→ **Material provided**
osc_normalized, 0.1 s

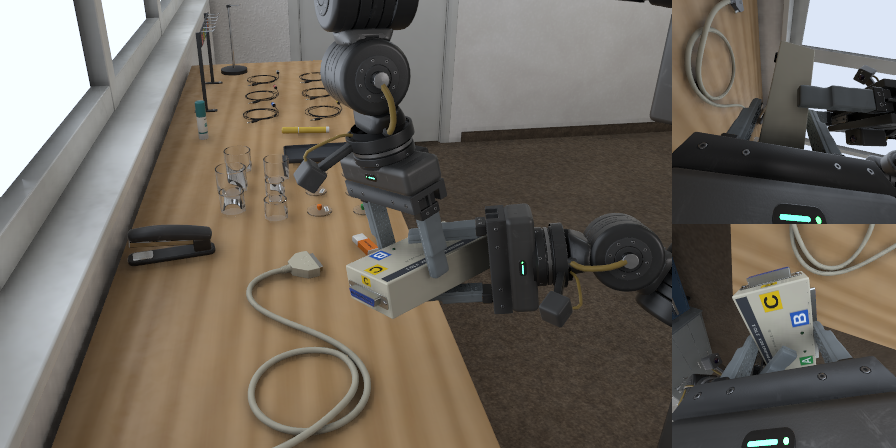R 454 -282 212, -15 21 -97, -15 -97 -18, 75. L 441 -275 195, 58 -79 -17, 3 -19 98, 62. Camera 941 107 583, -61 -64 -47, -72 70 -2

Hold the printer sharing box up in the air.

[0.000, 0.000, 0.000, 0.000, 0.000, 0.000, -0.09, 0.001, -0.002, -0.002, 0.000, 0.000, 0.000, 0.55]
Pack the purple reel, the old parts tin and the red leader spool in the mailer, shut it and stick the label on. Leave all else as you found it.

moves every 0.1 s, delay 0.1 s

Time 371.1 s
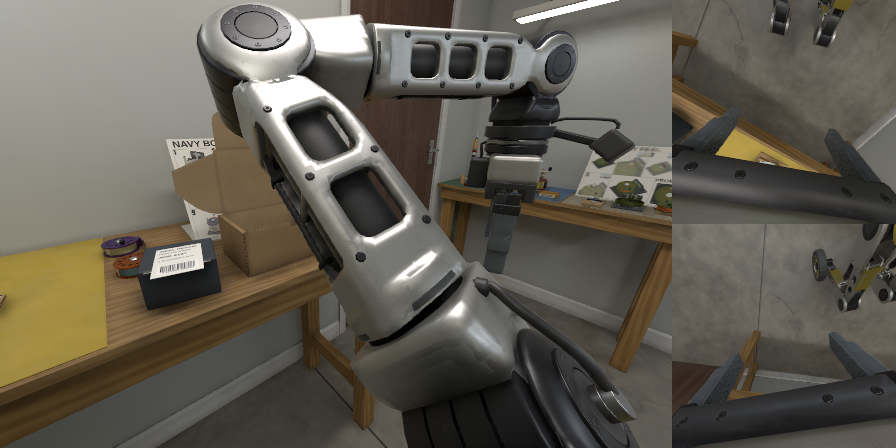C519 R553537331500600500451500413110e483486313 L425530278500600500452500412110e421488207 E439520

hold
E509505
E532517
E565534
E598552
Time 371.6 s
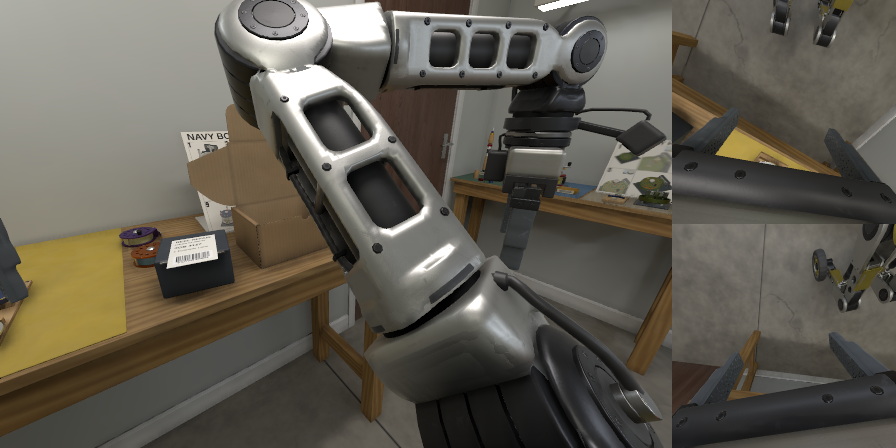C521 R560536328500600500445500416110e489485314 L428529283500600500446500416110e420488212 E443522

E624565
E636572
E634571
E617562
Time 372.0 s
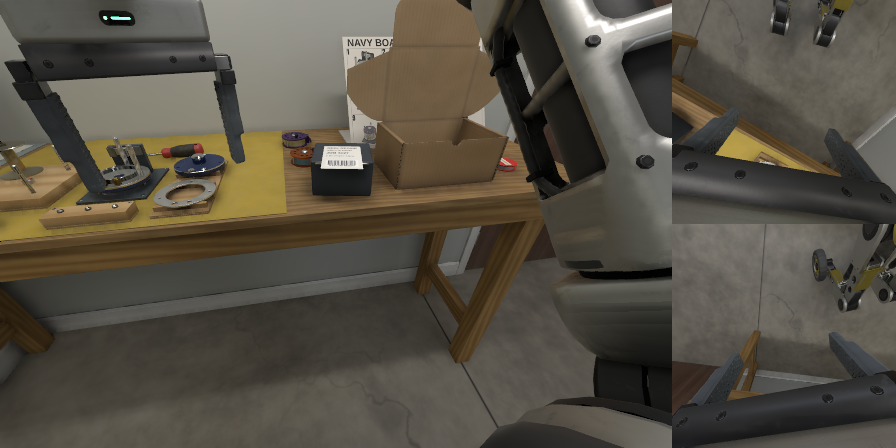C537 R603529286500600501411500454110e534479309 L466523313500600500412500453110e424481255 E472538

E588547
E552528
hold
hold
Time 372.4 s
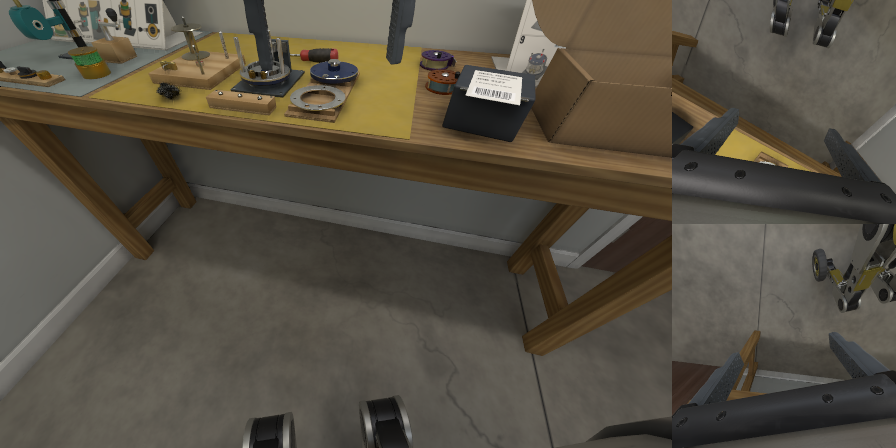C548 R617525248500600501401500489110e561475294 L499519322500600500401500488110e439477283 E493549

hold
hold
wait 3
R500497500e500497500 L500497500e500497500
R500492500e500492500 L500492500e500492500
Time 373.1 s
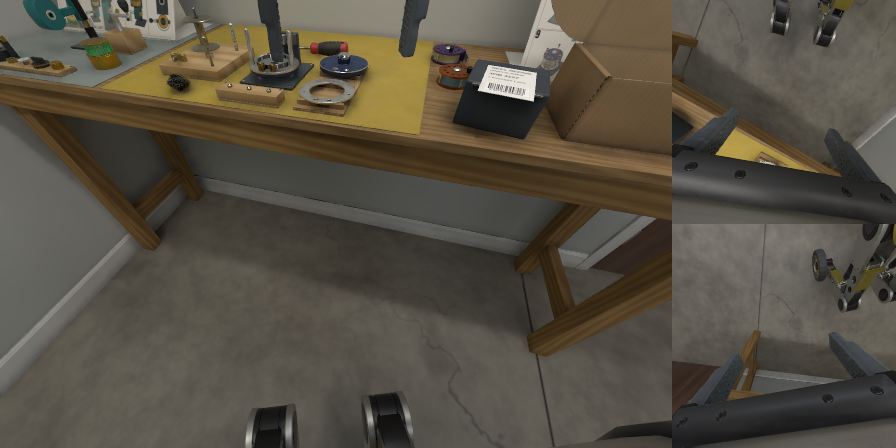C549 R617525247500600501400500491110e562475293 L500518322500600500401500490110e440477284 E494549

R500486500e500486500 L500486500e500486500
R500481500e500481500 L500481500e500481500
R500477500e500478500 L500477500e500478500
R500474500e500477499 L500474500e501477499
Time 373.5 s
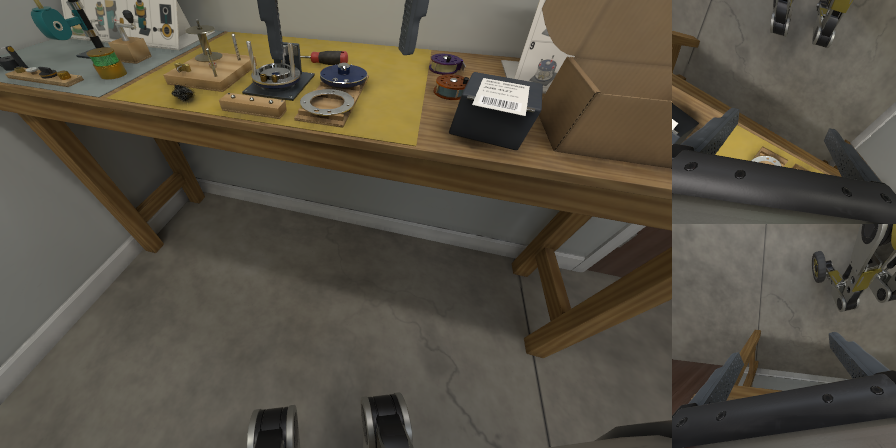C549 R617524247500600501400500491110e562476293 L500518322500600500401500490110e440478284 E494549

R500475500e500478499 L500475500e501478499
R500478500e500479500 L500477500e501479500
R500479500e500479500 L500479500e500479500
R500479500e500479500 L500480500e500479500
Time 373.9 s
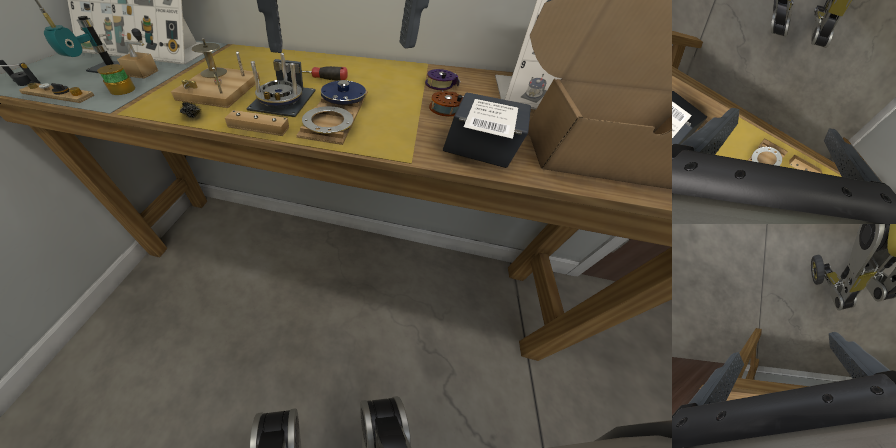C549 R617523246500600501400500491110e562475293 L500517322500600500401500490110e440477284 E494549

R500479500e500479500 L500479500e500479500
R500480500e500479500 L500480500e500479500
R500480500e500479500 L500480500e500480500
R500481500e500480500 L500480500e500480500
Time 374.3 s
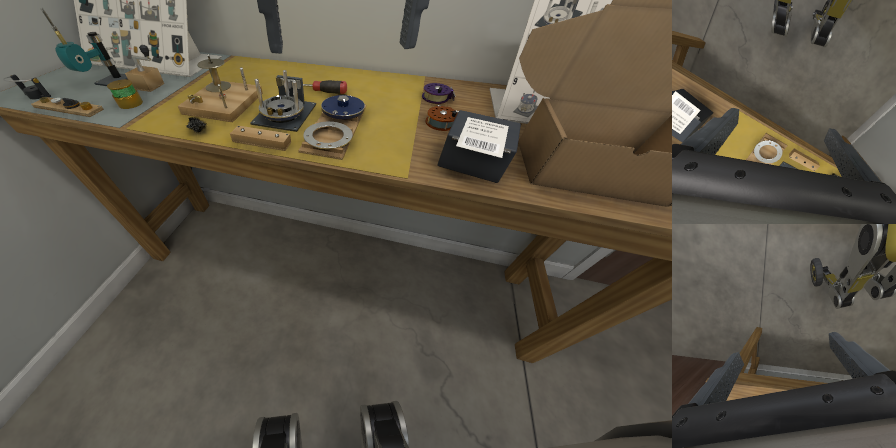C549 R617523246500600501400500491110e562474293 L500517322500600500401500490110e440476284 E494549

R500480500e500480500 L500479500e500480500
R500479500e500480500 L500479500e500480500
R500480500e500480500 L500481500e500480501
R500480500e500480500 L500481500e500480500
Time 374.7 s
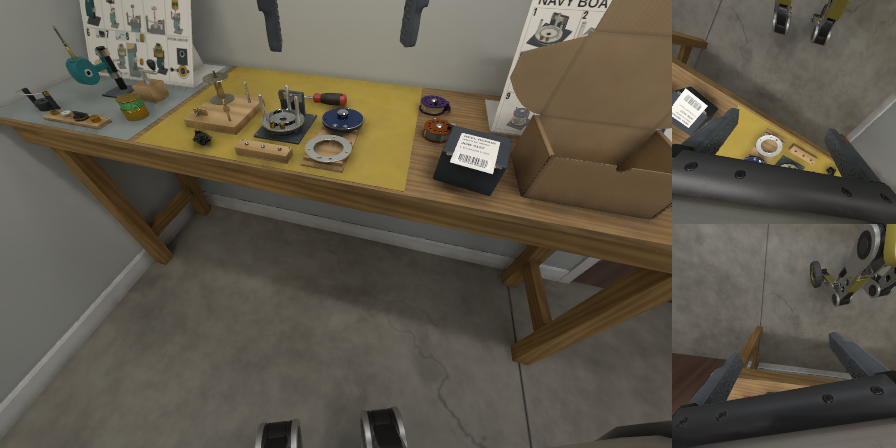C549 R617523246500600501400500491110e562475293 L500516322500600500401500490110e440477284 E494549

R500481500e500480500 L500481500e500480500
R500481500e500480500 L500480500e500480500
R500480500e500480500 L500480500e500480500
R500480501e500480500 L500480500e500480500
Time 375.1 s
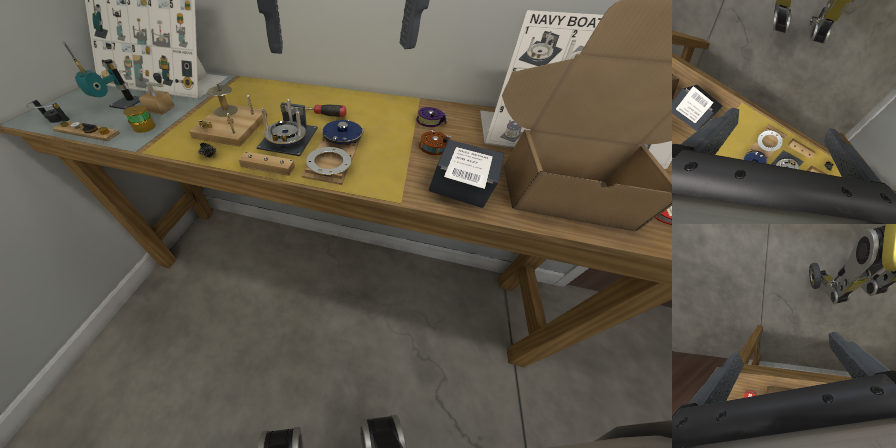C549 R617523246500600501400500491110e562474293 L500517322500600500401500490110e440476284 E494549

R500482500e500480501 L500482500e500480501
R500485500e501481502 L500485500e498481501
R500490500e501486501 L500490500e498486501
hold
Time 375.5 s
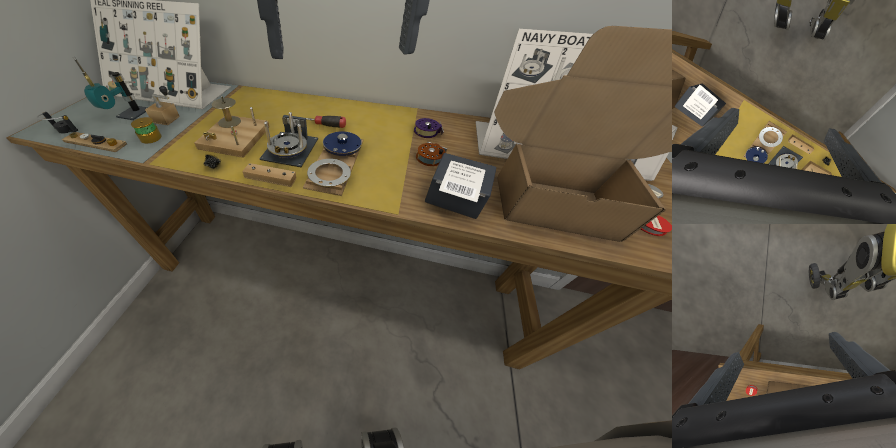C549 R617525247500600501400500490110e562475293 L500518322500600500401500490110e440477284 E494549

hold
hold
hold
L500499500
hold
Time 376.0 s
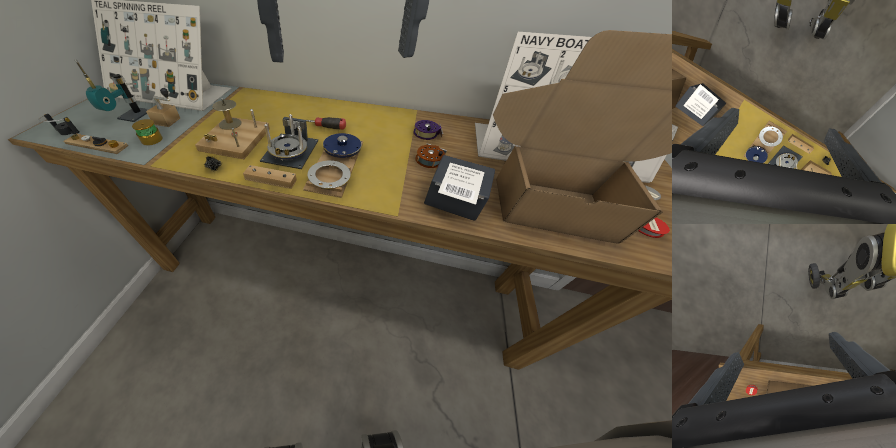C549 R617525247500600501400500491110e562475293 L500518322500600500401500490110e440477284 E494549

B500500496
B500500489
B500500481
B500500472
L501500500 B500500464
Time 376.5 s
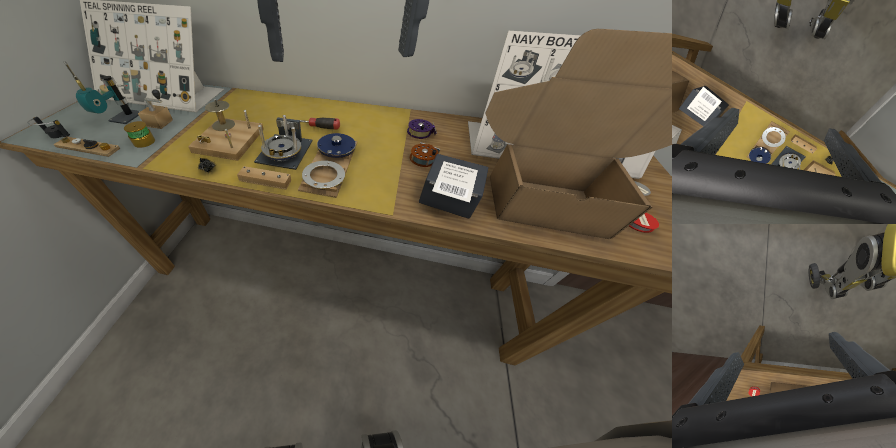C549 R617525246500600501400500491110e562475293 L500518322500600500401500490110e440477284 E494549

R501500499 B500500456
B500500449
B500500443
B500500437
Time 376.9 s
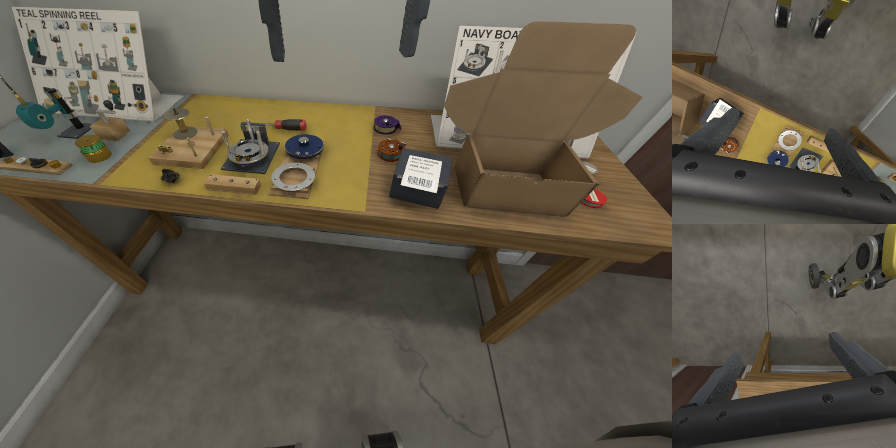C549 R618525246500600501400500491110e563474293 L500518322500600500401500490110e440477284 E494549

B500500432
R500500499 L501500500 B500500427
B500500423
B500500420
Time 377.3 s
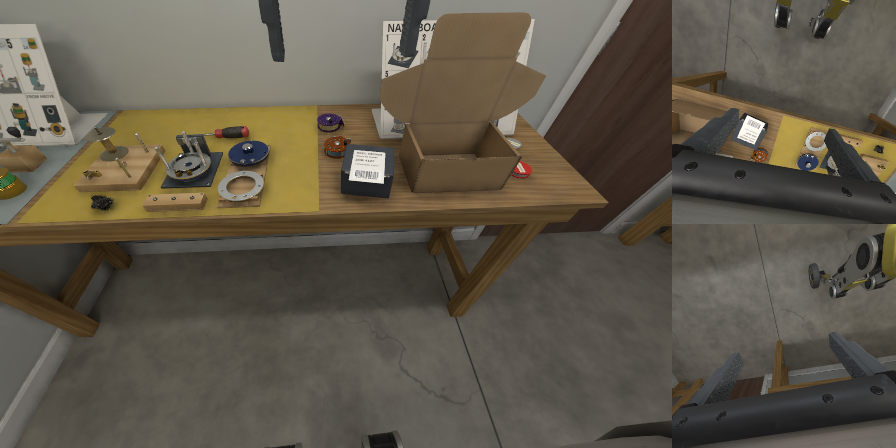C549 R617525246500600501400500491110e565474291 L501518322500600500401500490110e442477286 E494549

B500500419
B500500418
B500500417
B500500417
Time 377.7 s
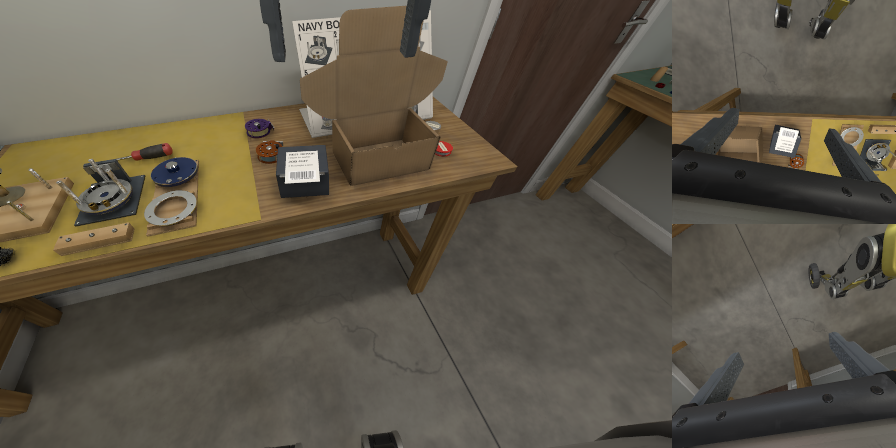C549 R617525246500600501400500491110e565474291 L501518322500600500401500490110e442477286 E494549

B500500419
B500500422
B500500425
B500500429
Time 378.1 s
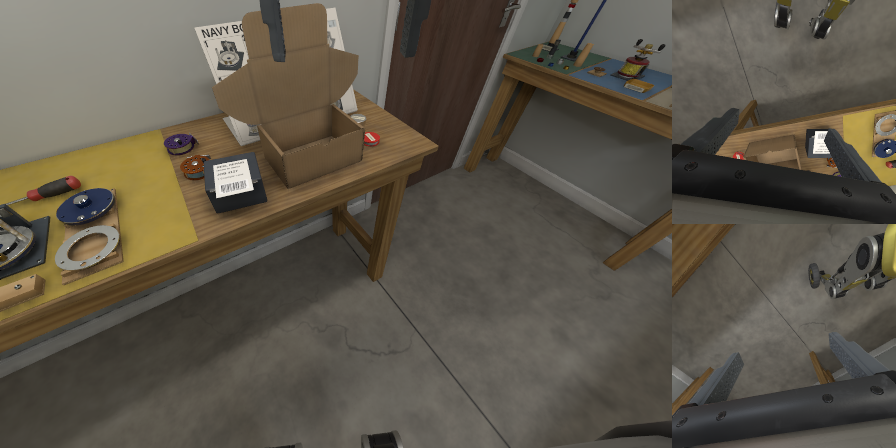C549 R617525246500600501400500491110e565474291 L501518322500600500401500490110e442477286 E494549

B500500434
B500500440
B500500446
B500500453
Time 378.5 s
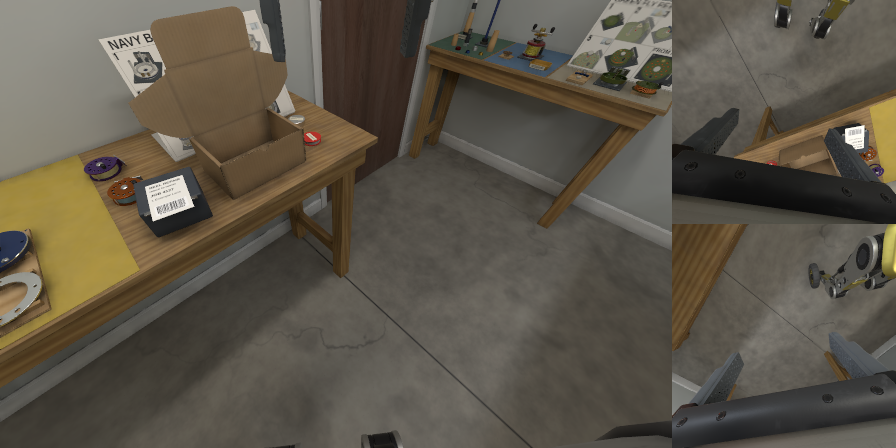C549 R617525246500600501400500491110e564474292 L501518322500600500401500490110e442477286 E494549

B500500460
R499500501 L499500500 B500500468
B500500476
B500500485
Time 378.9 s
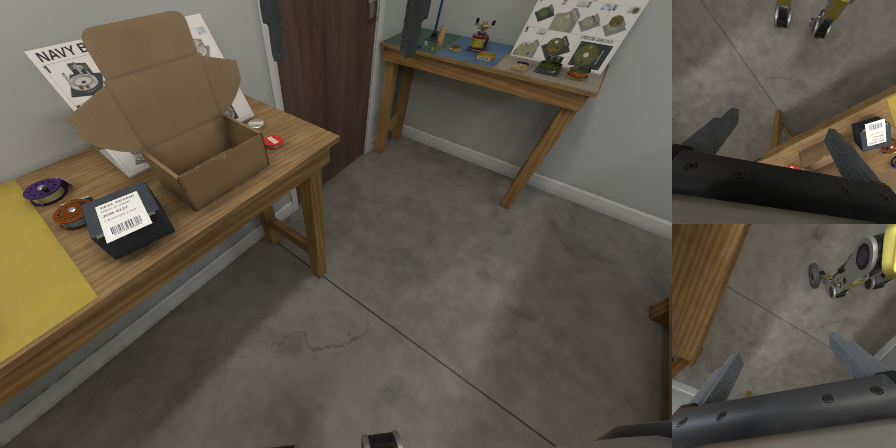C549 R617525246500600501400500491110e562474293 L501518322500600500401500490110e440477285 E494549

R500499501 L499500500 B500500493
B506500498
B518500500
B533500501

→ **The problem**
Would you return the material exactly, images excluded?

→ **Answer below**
osc_normalized, 0.1 s

R 454 -282 212, -15 21 -97, -15 -97 -18, 75. L 441 -275 195, 58 -79 -17, 3 -19 98, 62. Camera 941 107 583, -61 -64 -47, -72 70 -2

Hold the printer sharing box up in the air.

[0.000, 0.000, 0.000, 0.000, 0.000, 0.000, -0.09, 0.001, -0.002, -0.002, 0.000, 0.000, 0.000, 0.55]
Pack the purple reel, the old parts tin and the red leader spool in the mailer, shut it and stick the label on. Leave all else as you found it.

moves every 0.1 s, delay 0.1 s

Time 371.1 s
C519 R553537331500600500451500413110e483486313 L425530278500600500452500412110e421488207 E439520

hold
E509505
E532517
E565534
E598552
Time 371.6 s
C521 R560536328500600500445500416110e489485314 L428529283500600500446500416110e420488212 E443522

E624565
E636572
E634571
E617562
Time 372.0 s
C537 R603529286500600501411500454110e534479309 L466523313500600500412500453110e424481255 E472538

E588547
E552528
hold
hold
Time 372.4 s
C548 R617525248500600501401500489110e561475294 L499519322500600500401500488110e439477283 E493549

hold
hold
wait 3
R500497500e500497500 L500497500e500497500
R500492500e500492500 L500492500e500492500
Time 373.1 s
C549 R617525247500600501400500491110e562475293 L500518322500600500401500490110e440477284 E494549

R500486500e500486500 L500486500e500486500
R500481500e500481500 L500481500e500481500
R500477500e500478500 L500477500e500478500
R500474500e500477499 L500474500e501477499
Time 373.5 s
C549 R617524247500600501400500491110e562476293 L500518322500600500401500490110e440478284 E494549

R500475500e500478499 L500475500e501478499
R500478500e500479500 L500477500e501479500
R500479500e500479500 L500479500e500479500
R500479500e500479500 L500480500e500479500
Time 373.9 s
C549 R617523246500600501400500491110e562475293 L500517322500600500401500490110e440477284 E494549

R500479500e500479500 L500479500e500479500
R500480500e500479500 L500480500e500479500
R500480500e500479500 L500480500e500480500
R500481500e500480500 L500480500e500480500
Time 374.3 s
C549 R617523246500600501400500491110e562474293 L500517322500600500401500490110e440476284 E494549

R500480500e500480500 L500479500e500480500
R500479500e500480500 L500479500e500480500
R500480500e500480500 L500481500e500480501
R500480500e500480500 L500481500e500480500
Time 374.7 s
C549 R617523246500600501400500491110e562475293 L500516322500600500401500490110e440477284 E494549

R500481500e500480500 L500481500e500480500
R500481500e500480500 L500480500e500480500
R500480500e500480500 L500480500e500480500
R500480501e500480500 L500480500e500480500
Time 375.1 s
C549 R617523246500600501400500491110e562474293 L500517322500600500401500490110e440476284 E494549

R500482500e500480501 L500482500e500480501
R500485500e501481502 L500485500e498481501
R500490500e501486501 L500490500e498486501
hold
Time 375.5 s
C549 R617525247500600501400500490110e562475293 L500518322500600500401500490110e440477284 E494549

hold
hold
hold
L500499500
hold
Time 376.0 s
C549 R617525247500600501400500491110e562475293 L500518322500600500401500490110e440477284 E494549

B500500496
B500500489
B500500481
B500500472
L501500500 B500500464
Time 376.5 s
C549 R617525246500600501400500491110e562475293 L500518322500600500401500490110e440477284 E494549

R501500499 B500500456
B500500449
B500500443
B500500437
Time 376.9 s
C549 R618525246500600501400500491110e563474293 L500518322500600500401500490110e440477284 E494549

B500500432
R500500499 L501500500 B500500427
B500500423
B500500420
Time 377.3 s
C549 R617525246500600501400500491110e565474291 L501518322500600500401500490110e442477286 E494549

B500500419
B500500418
B500500417
B500500417
Time 377.7 s
C549 R617525246500600501400500491110e565474291 L501518322500600500401500490110e442477286 E494549

B500500419
B500500422
B500500425
B500500429
Time 378.1 s
C549 R617525246500600501400500491110e565474291 L501518322500600500401500490110e442477286 E494549

B500500434
B500500440
B500500446
B500500453
Time 378.5 s
C549 R617525246500600501400500491110e564474292 L501518322500600500401500490110e442477286 E494549

B500500460
R499500501 L499500500 B500500468
B500500476
B500500485
Time 378.9 s
C549 R617525246500600501400500491110e562474293 L501518322500600500401500490110e440477285 E494549

R500499501 L499500500 B500500493
B506500498
B518500500
B533500501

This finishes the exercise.